The Mental Health Benefits of Running

The Mental Health Benefits of Running

We all know that running is great for our physical health, but it also has some brilliant mental health benefits too. A study published by the Institute of Psychiatry, Psychology and Neuroscience at King’s College in 2018 looked at 260,000 people from around the world. The study found that the most active participants were around 15% less likely to develop depression than the least active. Moreover, when people carried out 150 minutes of moderate to vigorous activity a week, the risk of depression was reduced in the future by around 30%.

Let’s take a look at some more of the benefits.

Mood Boosting

Running has mood boosting effects. When you run your brain pumps out feel-good chemicals, which act as a natural pain reliever, helping you to exercise for longer periods of time. These feel-good chemicals are endorphins and endocannabinoids. A type of endocannabinoid called anandamide is found at high levels in the blood of people who have recently completed a run, and research suggests that anandamide may trigger runner’s high, releasing short term positive effects such as reducing anxiety, a feeling of euphoria and calming feelings.

Improved Sleep

Moderate aerobic exercise increases the amount of slow wave sleep you get. Slow wave sleep is deep sleep, where the brain and body have a chance to rejuvenate.

Reduced Stress

Running can help you cope with the stresses of day-to-day life, as it slows the release of stress hormones like cortisol, helping to avoid spikes in anxiety.

Improved Memory

Regular aerobic exercise increases the size of your hippocampus, the area of the brain responsible for memory and learning.
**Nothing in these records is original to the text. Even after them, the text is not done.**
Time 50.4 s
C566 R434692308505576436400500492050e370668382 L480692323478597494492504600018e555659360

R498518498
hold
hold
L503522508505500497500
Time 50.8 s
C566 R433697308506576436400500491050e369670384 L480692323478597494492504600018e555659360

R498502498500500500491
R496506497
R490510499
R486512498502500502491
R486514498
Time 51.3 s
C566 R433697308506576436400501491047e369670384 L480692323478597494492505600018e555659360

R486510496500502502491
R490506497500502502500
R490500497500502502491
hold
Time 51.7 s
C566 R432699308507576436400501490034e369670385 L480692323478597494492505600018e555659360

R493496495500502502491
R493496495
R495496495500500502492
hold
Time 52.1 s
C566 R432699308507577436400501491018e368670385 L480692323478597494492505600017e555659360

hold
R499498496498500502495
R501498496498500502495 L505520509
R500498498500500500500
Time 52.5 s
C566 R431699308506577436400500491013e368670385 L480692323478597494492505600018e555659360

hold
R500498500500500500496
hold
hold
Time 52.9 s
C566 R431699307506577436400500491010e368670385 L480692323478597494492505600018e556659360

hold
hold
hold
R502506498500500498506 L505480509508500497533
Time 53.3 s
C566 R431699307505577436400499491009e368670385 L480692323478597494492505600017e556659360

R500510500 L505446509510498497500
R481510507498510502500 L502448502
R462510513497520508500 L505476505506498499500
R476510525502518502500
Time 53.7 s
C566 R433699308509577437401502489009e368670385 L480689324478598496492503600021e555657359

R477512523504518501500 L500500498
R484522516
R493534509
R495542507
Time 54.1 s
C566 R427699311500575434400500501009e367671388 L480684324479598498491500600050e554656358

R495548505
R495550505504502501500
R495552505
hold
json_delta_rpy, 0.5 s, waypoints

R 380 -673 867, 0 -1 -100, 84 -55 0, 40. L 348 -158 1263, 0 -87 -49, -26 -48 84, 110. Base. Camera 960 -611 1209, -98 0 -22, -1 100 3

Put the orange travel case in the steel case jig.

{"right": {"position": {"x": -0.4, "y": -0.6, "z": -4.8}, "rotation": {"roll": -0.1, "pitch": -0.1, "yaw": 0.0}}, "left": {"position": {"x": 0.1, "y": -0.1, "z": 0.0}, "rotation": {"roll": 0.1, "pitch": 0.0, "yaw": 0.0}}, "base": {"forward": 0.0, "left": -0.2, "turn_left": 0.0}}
Prolonged stress can weaken the synapses between neurons, which has a negative impact on your processing power, however running keeps these connections firing. It has been found that runners brains have better-connected neural pathways than those of sedentary people.

Cognitive Flexibility

A study comparing participants who carried out interval training running against those who led a physically active lifestyle, found that the runners showed the greatest increase in cognitive flexibility. This means the ability to switch between mental tasks quickly and efficiently.

So, if you’re in need of a pick me up, try going for a run. You won’t regret it.